С пленником произошло что-то неслыханное: он так быстро вскочил на ноги, что осел испуганна шарахнулся в сторону, и протянул дрожащие руки к изумленному басмачу, умоляя и требуя осторожности. Не надо было знать языка, чтобы понять, что изломанная мертвая бабочка была дороже жизни этому человеку. Осел снова протискался к хозяину и получил сахар.
— Дувана! (сумасшедший) — испуганно и почтительно зашептали крутом басмачи.
Курбаша кивнул толмачу. Переводчик обратился к Яворскому с вопросом, но тот молчал с протянутой рукой и, когда Кур-Ширмат положил ему на ладонь махаона, он бережно положил к нему отломившееся крыло, твердя одно и то же латинское название семейства. Толмач снова спросил его, зачем он приехал: в горы, и ученый стал говорить о жуках.

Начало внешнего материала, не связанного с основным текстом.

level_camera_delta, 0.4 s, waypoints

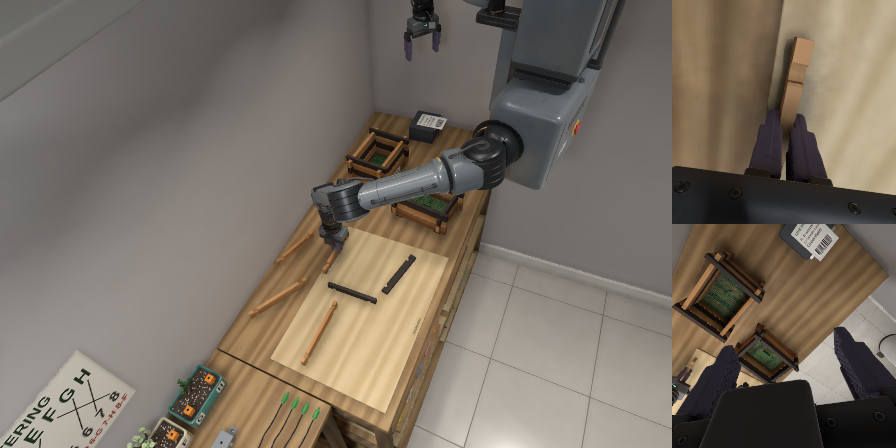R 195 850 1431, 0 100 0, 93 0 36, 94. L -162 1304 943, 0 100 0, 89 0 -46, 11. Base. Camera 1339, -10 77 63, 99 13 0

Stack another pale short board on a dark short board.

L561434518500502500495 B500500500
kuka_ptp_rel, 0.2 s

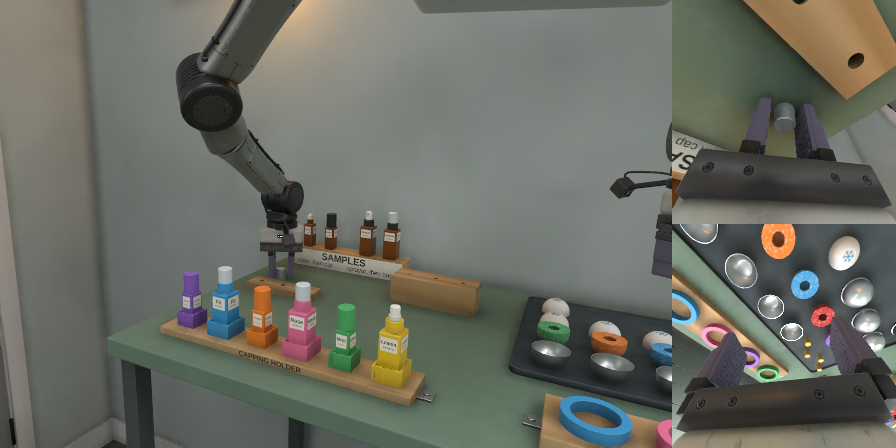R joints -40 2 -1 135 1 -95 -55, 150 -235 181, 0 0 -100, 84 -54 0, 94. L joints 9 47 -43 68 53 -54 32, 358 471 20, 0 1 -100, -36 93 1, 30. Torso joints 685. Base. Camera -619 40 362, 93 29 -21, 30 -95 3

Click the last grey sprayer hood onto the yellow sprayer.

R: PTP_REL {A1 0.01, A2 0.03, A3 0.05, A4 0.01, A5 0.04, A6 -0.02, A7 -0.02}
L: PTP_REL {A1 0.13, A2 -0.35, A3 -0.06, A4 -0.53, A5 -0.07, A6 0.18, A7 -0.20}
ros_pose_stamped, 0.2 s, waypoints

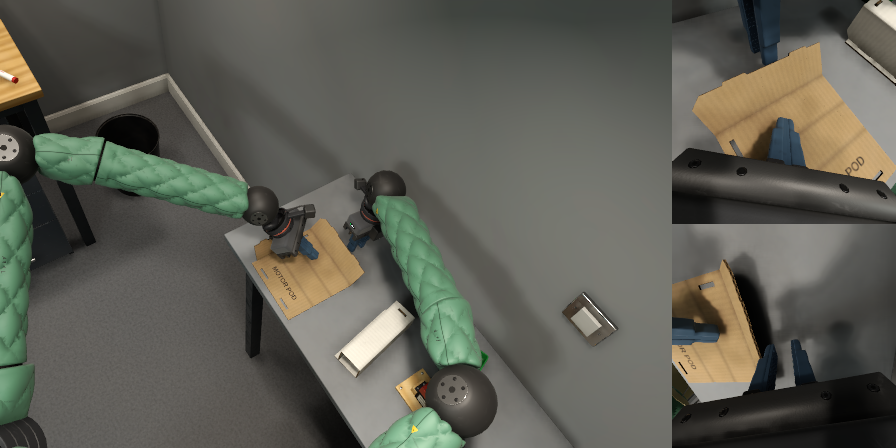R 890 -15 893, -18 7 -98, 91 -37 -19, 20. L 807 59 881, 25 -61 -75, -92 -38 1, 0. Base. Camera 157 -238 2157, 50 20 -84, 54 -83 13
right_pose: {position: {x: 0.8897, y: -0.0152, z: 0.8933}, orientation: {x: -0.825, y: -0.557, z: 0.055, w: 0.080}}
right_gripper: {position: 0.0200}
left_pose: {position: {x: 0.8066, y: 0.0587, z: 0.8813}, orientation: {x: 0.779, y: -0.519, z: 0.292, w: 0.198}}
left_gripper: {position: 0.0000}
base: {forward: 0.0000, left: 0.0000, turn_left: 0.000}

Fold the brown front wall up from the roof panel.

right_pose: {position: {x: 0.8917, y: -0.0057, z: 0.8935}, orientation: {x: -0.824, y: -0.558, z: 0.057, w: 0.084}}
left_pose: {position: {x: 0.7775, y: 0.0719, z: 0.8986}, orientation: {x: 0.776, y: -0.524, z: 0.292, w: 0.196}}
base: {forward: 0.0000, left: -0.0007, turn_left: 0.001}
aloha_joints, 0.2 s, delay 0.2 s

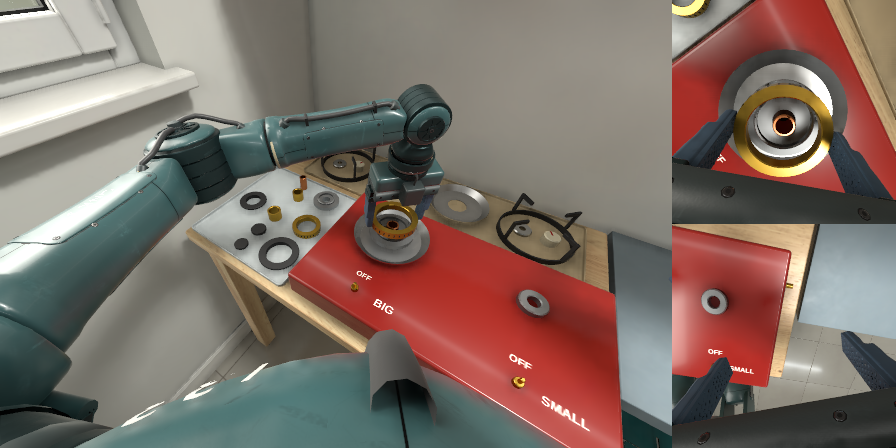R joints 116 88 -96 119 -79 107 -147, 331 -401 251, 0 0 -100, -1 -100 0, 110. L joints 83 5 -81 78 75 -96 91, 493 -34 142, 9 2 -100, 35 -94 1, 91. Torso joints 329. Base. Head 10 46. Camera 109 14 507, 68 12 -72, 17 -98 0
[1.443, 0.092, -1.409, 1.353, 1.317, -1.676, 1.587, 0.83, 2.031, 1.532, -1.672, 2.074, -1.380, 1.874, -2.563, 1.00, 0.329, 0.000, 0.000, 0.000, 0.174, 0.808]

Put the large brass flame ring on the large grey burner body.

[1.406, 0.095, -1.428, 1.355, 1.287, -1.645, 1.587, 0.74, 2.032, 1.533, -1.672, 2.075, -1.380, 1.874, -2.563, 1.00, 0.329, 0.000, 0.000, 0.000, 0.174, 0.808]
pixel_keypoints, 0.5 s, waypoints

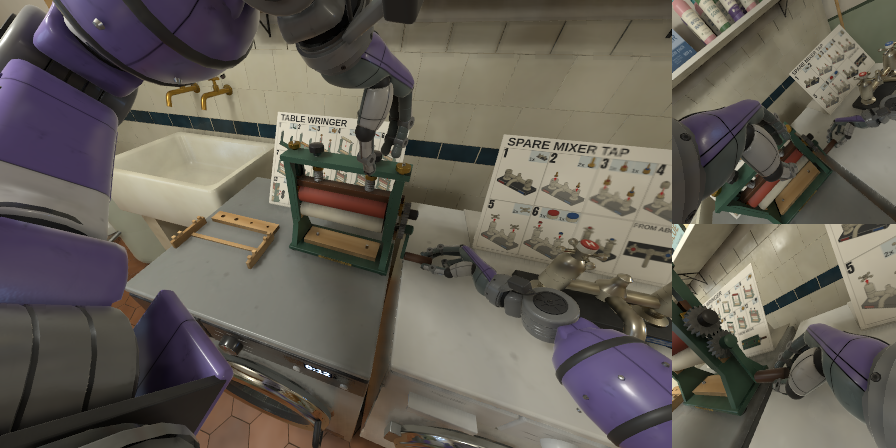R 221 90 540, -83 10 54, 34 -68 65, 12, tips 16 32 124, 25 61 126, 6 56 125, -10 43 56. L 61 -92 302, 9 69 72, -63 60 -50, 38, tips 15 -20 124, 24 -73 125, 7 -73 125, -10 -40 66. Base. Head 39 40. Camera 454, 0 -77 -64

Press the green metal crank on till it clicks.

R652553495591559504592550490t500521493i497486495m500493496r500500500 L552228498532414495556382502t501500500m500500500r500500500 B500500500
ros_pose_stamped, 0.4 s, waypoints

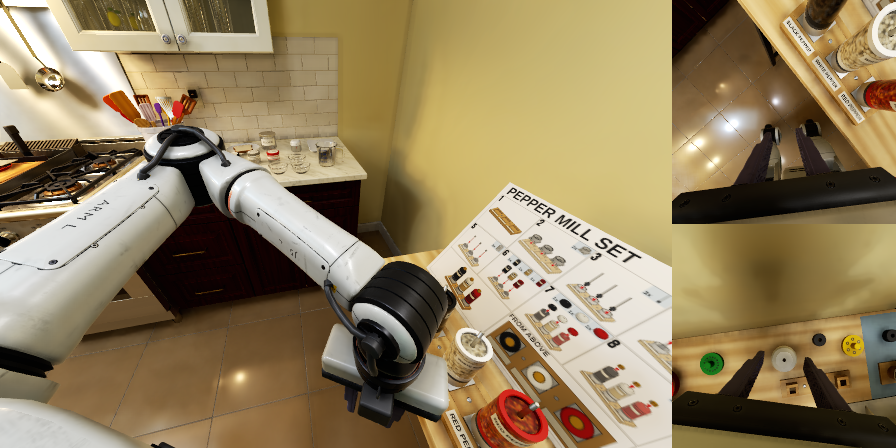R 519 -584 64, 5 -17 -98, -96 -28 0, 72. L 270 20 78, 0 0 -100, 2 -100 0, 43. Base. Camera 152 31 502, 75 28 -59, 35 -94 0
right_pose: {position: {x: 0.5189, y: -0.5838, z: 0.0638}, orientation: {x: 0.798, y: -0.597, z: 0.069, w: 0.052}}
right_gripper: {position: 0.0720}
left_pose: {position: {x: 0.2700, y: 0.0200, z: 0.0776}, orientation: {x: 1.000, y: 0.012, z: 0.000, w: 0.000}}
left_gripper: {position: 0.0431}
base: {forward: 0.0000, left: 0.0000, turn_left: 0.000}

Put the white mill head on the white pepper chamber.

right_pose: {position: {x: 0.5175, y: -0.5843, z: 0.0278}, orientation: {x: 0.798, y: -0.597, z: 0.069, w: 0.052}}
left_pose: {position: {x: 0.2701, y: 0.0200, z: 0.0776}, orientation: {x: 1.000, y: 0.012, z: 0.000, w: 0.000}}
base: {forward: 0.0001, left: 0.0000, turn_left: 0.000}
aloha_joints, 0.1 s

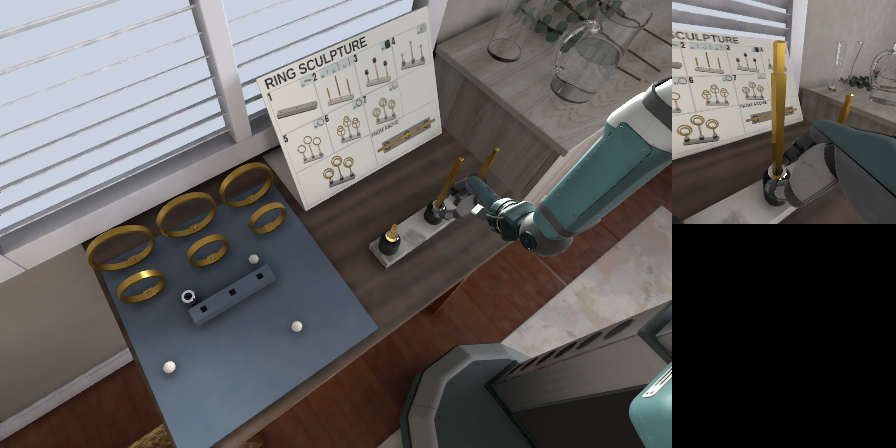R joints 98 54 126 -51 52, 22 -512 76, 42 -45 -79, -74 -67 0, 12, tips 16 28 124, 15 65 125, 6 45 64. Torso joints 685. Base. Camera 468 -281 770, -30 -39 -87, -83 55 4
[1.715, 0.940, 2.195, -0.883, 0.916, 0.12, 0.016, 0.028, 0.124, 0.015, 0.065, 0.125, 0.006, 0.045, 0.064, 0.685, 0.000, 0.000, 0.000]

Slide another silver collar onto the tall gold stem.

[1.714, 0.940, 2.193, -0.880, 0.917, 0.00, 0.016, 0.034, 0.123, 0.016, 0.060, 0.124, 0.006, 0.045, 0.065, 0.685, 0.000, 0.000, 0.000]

— Дувана! — сказал ему прямо в лицо Кур-Ширмат, выслушав перевод. Лицо курбаши выразило непривычную ему ласку и сострадание. Он хлопнул в ладоши, и Яворскому подали пиалу кумыса из чанача, привязанного за седлом одного из басмачей.
Ученый, привыкший говорить с женой о значении науки, выпил кумыс, встал и, не задумываясь, начал говорить толмачу о жуках. По своей великой рассеянности, он сыпал латинскими названиями, как горохом; толмач переводил, что успевал понять, а Кур-Ширмат и остальные после каждой фразы толмача наклоняли головы и хором твердили:
— Дувана! Дувана!
Осел так неподвижно смотрел в землю, как будто боялся прослушать какое-нибудь латинское название, и с видом академика поводил ушами. Вид у него был необычайно рассудительный, а когда лектор дошел до перепончатых и жесткокрылых, он слегка удивился. Вероятно, его мысли приняли обычное направление. Вся история должна была окончиться скоро. Ведь груза не было; бежать было так легко, а если груз и был, так легкий, значит, не придется итти к следователю, и есть казенную пищу, от которой на второй день пухнут десны. В конце лекции осел ни с того, ни с сего заорал благим матом, и его отогнали.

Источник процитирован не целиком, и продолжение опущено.